🤖 AI Summary
Synchronous reinforcement learning (RL) post-training is critical for enhancing the diverse capabilities of large language models (LLMs), yet existing systems suffer from low resource utilization and poor scalability. To address these limitations, we propose a fully asynchronous RL post-training architecture grounded in two core design principles: fine-grained parallelism and decoupling of rollout generation from policy training. Our architecture integrates key techniques—including asynchronous execution, queue-based scheduling, environment-level parallelism, and off-policy algorithm support—to maximize hardware efficiency and flexibility. It enables scalable training for both RL-based value ranking (RLVR) and agent-oriented tasks.
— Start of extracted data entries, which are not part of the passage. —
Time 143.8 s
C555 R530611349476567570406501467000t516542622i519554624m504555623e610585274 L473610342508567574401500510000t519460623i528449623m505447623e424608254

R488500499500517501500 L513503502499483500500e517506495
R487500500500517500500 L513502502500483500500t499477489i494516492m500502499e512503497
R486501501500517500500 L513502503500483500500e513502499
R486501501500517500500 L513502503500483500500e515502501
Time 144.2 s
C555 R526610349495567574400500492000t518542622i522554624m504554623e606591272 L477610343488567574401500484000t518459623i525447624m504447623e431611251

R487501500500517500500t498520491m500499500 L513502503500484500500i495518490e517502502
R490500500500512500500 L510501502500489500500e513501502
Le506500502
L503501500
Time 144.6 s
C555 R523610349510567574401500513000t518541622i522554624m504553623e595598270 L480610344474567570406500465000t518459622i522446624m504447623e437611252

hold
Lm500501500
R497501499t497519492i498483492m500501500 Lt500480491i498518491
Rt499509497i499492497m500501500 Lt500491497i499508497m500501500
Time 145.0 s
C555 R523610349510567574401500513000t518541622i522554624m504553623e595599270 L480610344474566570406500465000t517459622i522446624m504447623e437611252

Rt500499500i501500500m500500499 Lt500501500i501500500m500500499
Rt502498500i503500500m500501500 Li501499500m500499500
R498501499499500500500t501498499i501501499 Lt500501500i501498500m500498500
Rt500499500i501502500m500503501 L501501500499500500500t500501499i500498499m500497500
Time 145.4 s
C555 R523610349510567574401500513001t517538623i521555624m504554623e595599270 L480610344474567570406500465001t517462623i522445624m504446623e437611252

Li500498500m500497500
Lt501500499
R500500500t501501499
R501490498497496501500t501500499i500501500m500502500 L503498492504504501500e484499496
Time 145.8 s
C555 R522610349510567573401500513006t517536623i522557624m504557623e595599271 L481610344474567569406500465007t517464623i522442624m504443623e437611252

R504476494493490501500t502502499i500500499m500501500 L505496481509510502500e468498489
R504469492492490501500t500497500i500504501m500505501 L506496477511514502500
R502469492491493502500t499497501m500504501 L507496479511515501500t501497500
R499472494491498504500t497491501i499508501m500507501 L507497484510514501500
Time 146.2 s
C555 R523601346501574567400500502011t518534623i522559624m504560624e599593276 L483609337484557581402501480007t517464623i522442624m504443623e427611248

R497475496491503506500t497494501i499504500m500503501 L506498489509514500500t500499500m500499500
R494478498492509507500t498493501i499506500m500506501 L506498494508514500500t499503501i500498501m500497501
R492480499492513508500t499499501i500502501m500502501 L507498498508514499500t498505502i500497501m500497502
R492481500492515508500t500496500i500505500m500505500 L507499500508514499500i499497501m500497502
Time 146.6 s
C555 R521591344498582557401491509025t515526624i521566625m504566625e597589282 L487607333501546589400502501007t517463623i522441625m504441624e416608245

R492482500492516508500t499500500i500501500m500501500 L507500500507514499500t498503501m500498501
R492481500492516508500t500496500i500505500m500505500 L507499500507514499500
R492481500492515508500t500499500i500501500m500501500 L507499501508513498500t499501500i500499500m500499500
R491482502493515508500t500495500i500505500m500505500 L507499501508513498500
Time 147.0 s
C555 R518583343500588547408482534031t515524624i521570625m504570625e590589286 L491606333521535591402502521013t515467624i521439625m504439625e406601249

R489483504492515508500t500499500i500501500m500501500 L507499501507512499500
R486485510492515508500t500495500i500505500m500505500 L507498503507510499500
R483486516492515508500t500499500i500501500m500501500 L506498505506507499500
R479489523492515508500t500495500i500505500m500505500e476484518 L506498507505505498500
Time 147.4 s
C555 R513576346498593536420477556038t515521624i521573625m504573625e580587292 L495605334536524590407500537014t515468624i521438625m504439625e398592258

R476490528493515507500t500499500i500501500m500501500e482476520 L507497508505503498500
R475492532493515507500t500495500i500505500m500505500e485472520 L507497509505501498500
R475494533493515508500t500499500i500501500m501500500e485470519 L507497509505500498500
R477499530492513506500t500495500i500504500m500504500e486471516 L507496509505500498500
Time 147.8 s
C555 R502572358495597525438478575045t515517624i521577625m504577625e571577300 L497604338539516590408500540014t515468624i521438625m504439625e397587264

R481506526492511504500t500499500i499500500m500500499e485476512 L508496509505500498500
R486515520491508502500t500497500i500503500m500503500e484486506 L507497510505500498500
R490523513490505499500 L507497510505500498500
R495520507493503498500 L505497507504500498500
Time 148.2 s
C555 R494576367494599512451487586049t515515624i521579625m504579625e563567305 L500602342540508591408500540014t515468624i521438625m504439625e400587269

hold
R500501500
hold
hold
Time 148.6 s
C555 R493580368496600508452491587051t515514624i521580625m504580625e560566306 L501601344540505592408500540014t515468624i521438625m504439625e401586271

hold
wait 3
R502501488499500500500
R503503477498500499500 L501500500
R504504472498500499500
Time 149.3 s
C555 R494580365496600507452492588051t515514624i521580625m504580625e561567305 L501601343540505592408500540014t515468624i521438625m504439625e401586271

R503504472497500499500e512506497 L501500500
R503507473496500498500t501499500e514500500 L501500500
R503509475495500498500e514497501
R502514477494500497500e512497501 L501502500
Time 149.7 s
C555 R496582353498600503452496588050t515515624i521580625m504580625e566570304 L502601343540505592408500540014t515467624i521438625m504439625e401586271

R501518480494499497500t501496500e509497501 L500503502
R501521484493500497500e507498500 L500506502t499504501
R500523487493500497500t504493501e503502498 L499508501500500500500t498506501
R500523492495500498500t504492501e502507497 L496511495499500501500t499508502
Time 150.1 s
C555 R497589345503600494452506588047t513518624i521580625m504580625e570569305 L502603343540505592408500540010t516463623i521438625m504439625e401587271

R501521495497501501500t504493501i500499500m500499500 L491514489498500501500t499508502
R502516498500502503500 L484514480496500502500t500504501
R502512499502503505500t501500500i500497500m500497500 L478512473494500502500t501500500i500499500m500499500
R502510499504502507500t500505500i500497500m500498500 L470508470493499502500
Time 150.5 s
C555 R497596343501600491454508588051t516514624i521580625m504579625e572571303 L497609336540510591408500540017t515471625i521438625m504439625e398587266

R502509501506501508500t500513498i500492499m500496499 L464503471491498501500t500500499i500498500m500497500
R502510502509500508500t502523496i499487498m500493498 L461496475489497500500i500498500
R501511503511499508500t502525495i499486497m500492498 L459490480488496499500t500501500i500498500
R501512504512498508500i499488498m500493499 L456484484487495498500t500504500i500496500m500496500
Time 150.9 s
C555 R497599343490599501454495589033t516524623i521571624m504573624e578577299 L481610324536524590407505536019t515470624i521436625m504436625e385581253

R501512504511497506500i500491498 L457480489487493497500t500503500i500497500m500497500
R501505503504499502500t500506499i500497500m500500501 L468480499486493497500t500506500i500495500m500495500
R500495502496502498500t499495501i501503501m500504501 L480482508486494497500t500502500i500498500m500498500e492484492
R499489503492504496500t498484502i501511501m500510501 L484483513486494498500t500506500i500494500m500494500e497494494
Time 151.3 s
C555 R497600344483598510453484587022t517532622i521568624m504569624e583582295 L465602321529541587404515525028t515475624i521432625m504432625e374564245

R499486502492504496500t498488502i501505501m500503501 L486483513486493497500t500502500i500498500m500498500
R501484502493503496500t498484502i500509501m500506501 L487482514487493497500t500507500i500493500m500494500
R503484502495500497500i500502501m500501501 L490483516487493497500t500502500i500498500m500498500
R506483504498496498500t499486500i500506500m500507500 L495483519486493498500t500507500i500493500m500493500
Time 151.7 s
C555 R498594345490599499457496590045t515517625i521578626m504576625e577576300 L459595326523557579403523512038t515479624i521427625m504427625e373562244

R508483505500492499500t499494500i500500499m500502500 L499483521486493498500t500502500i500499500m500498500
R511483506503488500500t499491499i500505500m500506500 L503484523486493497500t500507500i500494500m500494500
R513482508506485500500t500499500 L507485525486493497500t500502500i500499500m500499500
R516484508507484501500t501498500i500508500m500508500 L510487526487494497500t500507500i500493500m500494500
Experiments demonstrate that, under identical GPU resources, our approach achieves 2.24× and 2.72× speedups for RLVR and agent tasks, respectively, while matching the convergence performance of synchronous baselines.
📝 Abstract
Synchronous Reinforcement Learning (RL) post-training has emerged as a crucial step for enhancing Large Language Models (LLMs) with diverse capabilities. However, many systems designed to accelerate RL post-training still suffer from low resource utilization and limited scalability. We present ROLL Flash, a system that extends ROLL with native support for asynchronous RL post-training. ROLL Flash is built upon two core design principles: fine-grained parallelism and rollout-train decoupling. Guided by these principles, ROLL Flash provides flexible programming interfaces that enable a fully asynchronous training architecture and support efficient rollout mechanisms, including queue scheduling and environment-level asynchronous execution. Through comprehensive theoretical analysis and extensive experiments, we demonstrate that ROLL Flash significantly improves resource utilization and scalability over synchronous RL post-training. ROLL Flash achieves up to 2.24x speedup on RLVR tasks and 2.72x on agentic tasks, using the same GPU budget as synchronous baselines. Furthermore, we implement several popular off-policy algorithms and verify that asynchronous training can achieve performance on par with synchronous training.